Andris Taskans, Prairie Fire editor, looks on while an audience member scopes out Victorian Trisha Cull's Banff Centre Bliss Carman Poetry Prize ring, which was presented just before Cull's reading. And what a hunk of turquoise it is (covet covet)!

Apparently, 2006 was a good year for Cull. She was also shortlisted for the 3-Day Novel Contest won by fellow THIN AIR author Brendan McLeod.



THIN AIR Director and poet Charlene Diehl assumes her trademark "I'm a bat" pose at intermission. From the podium, Charlene lamented the end of the festival insofar as she would have to put away all her dramatic clothing until next year.
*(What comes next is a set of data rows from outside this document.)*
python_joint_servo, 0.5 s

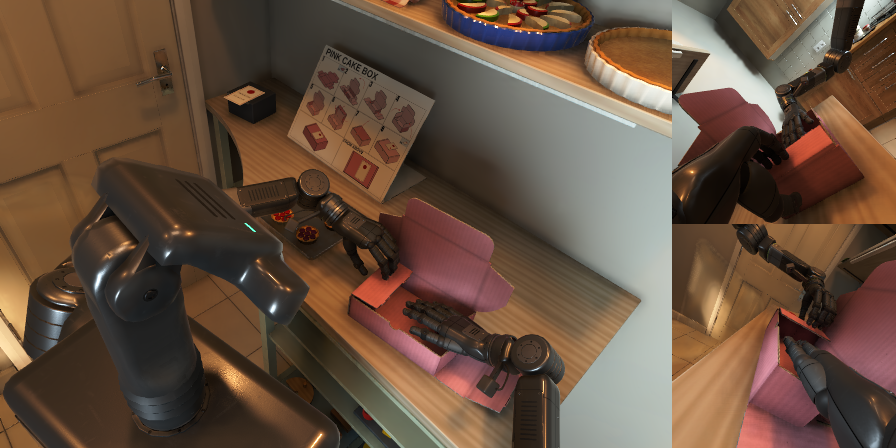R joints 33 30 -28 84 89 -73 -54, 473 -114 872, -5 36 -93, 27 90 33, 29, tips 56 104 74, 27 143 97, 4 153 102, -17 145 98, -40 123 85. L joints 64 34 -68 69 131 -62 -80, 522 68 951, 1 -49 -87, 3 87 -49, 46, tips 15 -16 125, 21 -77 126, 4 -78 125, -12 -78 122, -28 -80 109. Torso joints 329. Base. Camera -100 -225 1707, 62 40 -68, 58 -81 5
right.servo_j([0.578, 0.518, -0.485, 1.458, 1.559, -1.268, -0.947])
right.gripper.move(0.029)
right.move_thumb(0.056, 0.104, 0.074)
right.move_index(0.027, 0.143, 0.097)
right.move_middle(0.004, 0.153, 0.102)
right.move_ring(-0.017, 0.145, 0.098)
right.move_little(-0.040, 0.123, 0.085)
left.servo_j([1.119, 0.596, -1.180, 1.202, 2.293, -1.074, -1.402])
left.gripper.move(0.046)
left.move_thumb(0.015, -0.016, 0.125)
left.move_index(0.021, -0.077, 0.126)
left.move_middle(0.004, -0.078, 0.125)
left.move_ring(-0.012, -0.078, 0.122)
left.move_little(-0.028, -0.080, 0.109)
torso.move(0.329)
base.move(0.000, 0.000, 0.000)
THIN AIR festival staff assemble to view General Manager Perry Grosshans' shoes.

You can't quite see it in this pic, but there's an overhanging chrome lamp in the 'living room' the authors (and in this case, festival staff) inhabit while on stage.

Poet Paul Savoie, who was originally from St. Boniface but who has called Ontario home since the 70s, gonged his head on the lamp while rising for his reading. Eek!



Poet and U of M Prof Alison Calder (in a sparkly sparkly ensemble) chats with Poet and U of M Ph D Candidate Melanie Branagan.

Calder had a busy week, dividing her time between THIN AIR campus program events at the U of M and The Prairies in 3-D: Disorientations, Diversities, Dispersals conference hosted by St. John's College.

Calder even split her Saturday, presenting her paper, Fear of Flooding: Mapping Competing Spatial Definitions in Winnipeg, earlier in the day.